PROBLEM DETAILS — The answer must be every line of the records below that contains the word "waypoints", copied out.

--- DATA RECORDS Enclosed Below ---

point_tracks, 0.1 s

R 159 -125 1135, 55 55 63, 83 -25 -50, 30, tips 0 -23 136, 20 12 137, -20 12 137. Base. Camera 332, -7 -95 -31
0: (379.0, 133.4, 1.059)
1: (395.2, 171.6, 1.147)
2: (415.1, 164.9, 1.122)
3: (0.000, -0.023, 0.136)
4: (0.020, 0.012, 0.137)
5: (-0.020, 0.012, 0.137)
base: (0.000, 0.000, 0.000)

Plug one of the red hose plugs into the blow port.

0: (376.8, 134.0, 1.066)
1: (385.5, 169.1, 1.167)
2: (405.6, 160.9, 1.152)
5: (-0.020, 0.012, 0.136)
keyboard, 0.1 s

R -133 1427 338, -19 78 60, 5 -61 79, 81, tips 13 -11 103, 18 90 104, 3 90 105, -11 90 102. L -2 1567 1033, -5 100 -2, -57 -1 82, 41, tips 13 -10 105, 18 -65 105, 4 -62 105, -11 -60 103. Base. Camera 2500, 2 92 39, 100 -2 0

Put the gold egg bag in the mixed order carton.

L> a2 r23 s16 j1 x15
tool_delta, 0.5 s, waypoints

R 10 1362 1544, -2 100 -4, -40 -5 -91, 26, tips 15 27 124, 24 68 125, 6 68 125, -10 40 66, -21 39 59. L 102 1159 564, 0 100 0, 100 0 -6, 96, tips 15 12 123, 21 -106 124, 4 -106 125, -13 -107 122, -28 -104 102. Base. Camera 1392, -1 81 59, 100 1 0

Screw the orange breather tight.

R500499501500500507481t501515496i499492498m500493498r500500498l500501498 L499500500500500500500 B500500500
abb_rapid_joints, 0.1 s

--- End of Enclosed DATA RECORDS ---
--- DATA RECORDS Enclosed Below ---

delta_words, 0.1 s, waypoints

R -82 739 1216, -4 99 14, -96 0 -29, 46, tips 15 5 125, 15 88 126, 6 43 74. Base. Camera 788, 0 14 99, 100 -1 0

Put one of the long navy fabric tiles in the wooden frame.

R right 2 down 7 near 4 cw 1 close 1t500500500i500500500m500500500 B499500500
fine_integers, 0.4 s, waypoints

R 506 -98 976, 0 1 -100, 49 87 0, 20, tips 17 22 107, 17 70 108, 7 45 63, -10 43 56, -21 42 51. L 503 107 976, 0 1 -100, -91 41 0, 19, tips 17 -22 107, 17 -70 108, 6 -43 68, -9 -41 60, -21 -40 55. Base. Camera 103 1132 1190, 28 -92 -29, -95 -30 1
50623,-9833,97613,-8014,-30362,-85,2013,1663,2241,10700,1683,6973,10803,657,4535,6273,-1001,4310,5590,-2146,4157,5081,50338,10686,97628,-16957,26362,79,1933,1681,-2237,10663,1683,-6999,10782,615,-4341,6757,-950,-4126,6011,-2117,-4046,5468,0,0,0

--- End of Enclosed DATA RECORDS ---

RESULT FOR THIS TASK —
tool_delta, 0.5 s, waypoints
delta_words, 0.1 s, waypoints
fine_integers, 0.4 s, waypoints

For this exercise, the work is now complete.